Management Skills Exercises

Learning activities in this section are aimed at helping you develop organizational change skills.

 Cases

How Huntington Hospital Introduced Electronic Health Records

“How Huntington Hospital Introduced Electronic Health Records” (p. 241) and its related Challenge Case Summary were written to help you better understand the management concepts contained in this chapter. Answer the following discussion questions about the Challenge Case to better understand how concepts relating to organizational change and stress can be applied in a company such as Huntington.

  1. 11-4. How difficult would it be for a lower-level administrator to spearhead an effort to find new electronic applications for record keeping throughout Huntington and actually implement the changes? Explain.

  2. 11-5. Do you think that employees at Huntington would tend to resist the efforts of this lower-level administrator more than they would resist those of a higher-level administrator? Why or why not?

  3. 11-6. What elements of the change process at Huntington described in the case might cause organization members to experience stress? What could a change agent do to help alleviate this stress? Be specific.

Business Management Resource Group’s Virtual Offices

Read the case and answer the questions that follow. Studying this case will help you better understand how concepts relating to organizational change and virtuality can be applied in a company such as Business Management Resource Group (BMRG).

Business Management Resource Group (BMRG) is not your ordinary accounting firm. Typically, this kind of business rents office space, which projects an image of stability and prosperity. There, accountants and support staff work together to meet with clients and prepare reports. BMRG, in contrast, does not operate out of a brick-and-mortar office. Instead, the Connecticut-based company’s two dozen employees operate in their own locations and keep in touch mainly online.

Although BMRG is prospering today, starting any business is full of challenges and stresses. The company’s founder, Jennifer Katrulya, initially worked out of her home and struggled to teach herself about computer hardware as technology advanced and her business grew. Despite having a background in accounting, not technology, she knew she needed a smoothly running computer system to meet her clients’ needs. Katrulya persevered, began hiring employees, and opened an office. She built BMRG into a successful firm that specializes in handling the controlling activities (overseeing all of a company’s accounting functions) at growing start-ups and midsized businesses across the United States and in several other countries. BMRG stores the data online so that clients can look up their financial data from wherever they are located.

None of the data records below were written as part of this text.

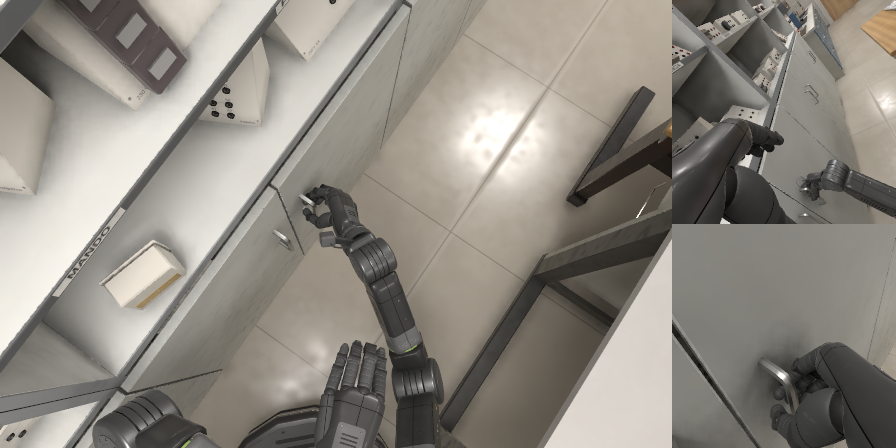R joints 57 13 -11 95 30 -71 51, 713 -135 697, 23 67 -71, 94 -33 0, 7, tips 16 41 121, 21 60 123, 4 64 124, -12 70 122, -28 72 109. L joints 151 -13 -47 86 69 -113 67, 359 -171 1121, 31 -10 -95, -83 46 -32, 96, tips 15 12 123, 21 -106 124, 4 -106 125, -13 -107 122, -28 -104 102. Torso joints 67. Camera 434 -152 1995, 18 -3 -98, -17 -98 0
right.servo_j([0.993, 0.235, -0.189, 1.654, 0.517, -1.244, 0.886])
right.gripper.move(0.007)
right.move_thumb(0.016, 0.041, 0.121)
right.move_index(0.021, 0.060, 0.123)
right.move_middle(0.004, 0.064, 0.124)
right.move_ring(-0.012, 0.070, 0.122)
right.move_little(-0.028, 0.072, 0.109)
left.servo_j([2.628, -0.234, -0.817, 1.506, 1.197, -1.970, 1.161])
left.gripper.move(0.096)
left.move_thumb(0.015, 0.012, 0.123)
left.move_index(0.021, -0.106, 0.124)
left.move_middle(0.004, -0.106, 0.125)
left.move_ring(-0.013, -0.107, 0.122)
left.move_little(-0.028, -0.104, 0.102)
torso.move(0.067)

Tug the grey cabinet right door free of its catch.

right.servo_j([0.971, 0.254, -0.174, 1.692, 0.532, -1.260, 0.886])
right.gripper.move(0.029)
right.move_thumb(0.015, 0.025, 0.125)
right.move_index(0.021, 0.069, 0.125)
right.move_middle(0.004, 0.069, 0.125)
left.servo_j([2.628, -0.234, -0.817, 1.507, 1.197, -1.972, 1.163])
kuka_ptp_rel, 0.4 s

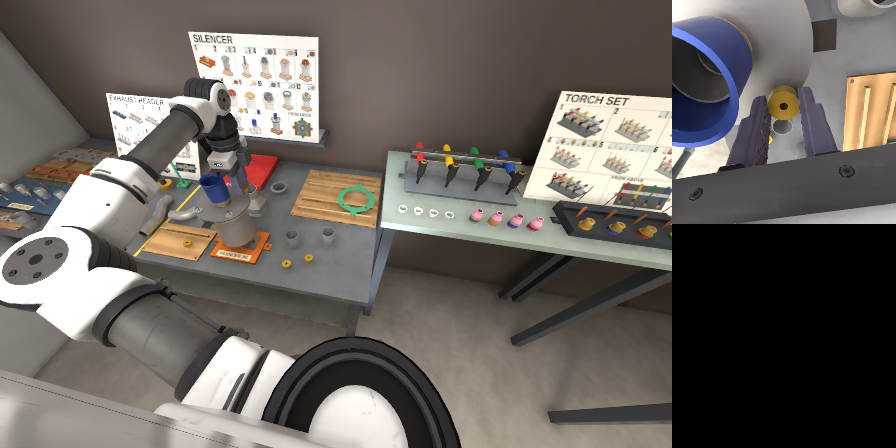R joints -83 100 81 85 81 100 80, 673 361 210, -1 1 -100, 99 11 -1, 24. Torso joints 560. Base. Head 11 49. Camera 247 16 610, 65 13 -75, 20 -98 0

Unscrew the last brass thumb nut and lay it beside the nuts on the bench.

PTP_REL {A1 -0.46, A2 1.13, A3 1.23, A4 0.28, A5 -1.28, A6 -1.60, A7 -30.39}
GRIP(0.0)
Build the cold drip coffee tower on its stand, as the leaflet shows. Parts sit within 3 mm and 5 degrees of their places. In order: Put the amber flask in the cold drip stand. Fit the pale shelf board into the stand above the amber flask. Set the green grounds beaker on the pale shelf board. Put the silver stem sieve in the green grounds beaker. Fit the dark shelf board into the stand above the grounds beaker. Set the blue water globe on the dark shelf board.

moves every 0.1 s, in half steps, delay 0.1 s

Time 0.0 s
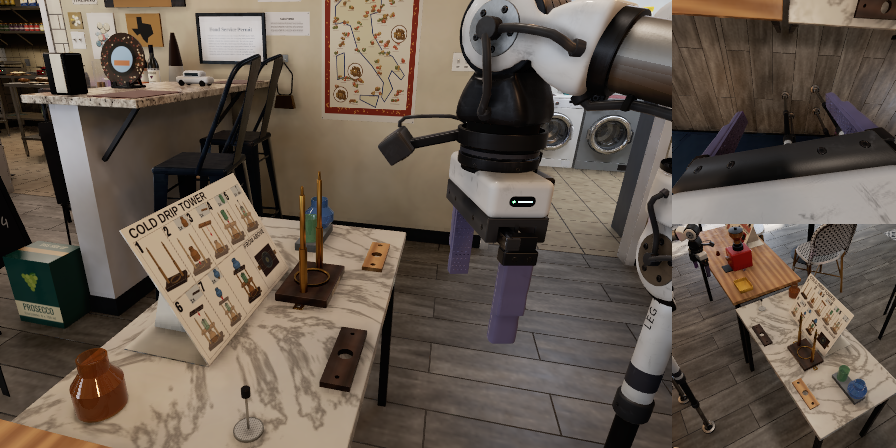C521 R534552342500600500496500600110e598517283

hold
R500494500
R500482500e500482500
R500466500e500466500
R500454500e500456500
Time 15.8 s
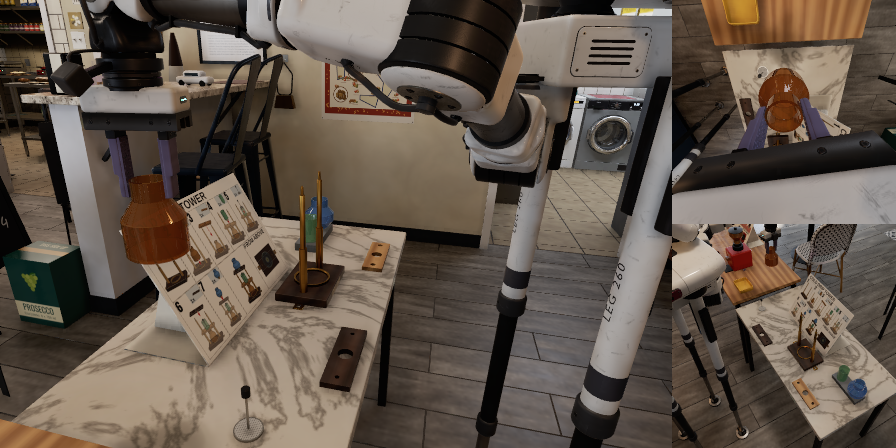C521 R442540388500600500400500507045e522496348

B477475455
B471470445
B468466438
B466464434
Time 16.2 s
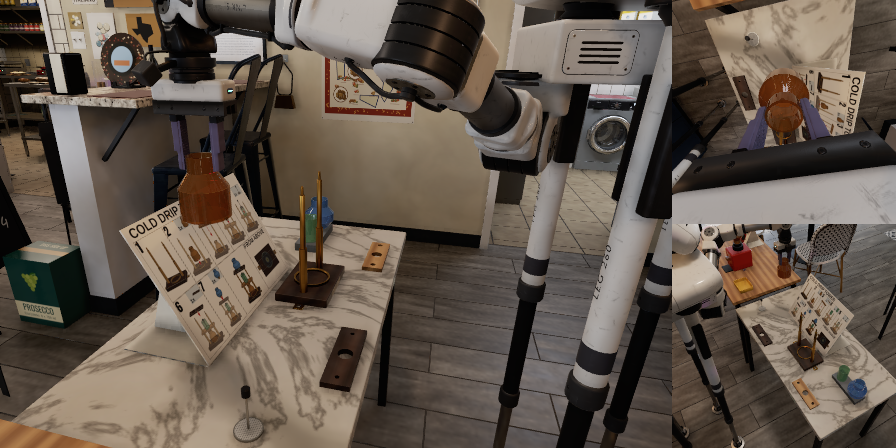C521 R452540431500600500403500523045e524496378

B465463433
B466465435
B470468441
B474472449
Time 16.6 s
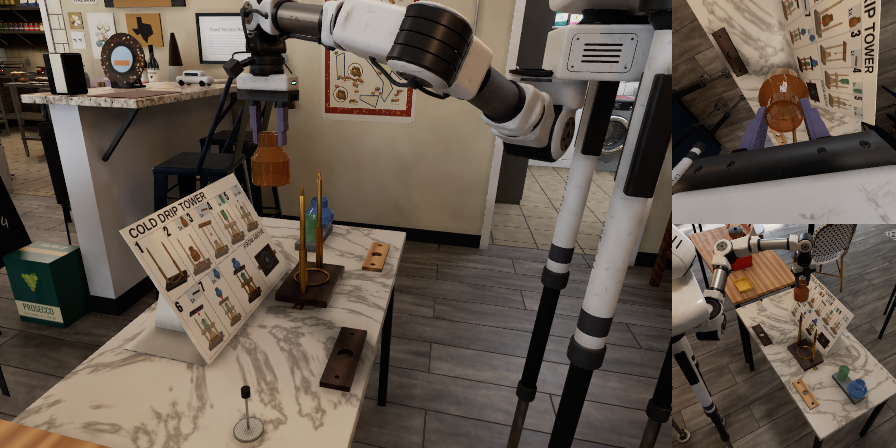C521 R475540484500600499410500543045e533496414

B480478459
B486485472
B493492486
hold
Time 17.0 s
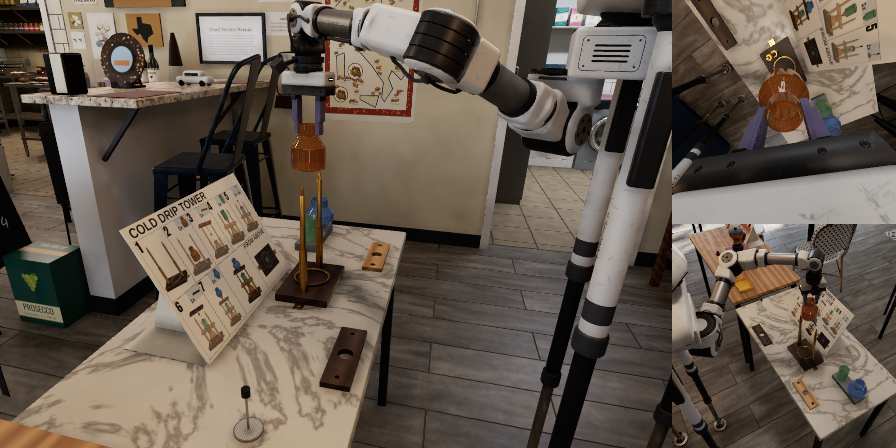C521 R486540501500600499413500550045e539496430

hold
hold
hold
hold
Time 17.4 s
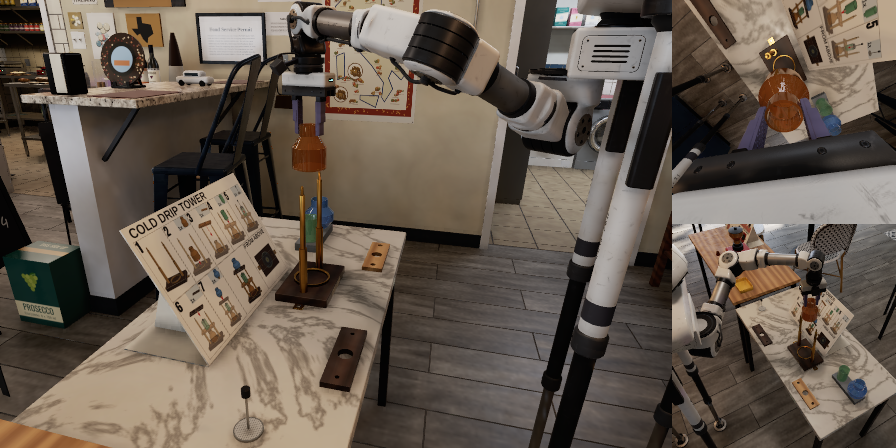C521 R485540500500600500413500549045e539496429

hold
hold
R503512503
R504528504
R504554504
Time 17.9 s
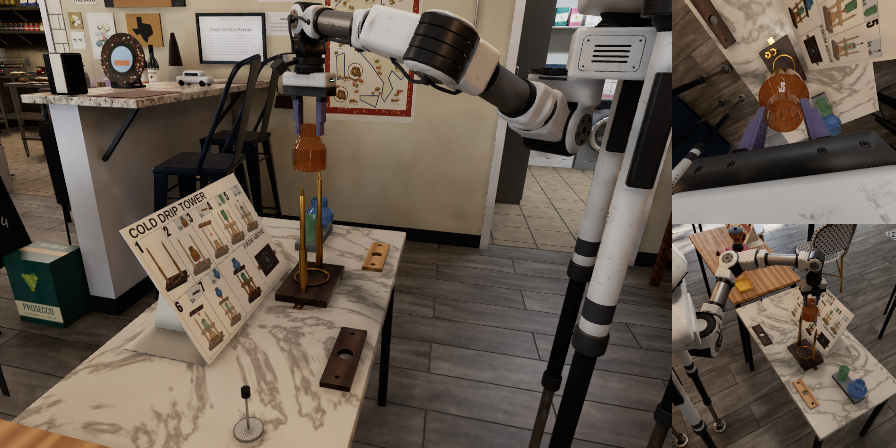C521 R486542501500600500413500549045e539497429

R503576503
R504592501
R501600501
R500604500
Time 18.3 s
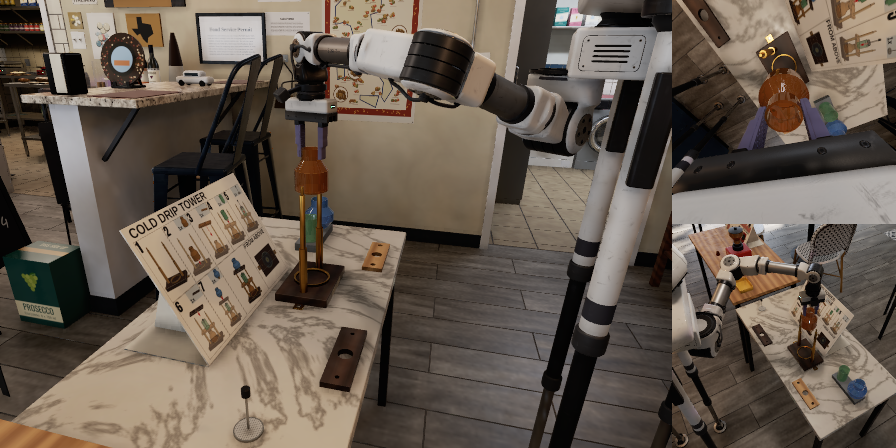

Katrulya’s decision to go virtual followed developments in the firm’s growth. As investors referred businesses to BMRG, she needed employees in locations convenient to those clients. However, setting up an office for each new employee would have been expensive. Meanwhile, at the main office, some employees increasingly wanted to work from home. Katrulya also observed that more and more of the space she was renting was unoccupied. In addition, BMRG had been moving data and software online and eventually found the technology that made remote accounting painless. Virtual offices looked like a logical and practical next step.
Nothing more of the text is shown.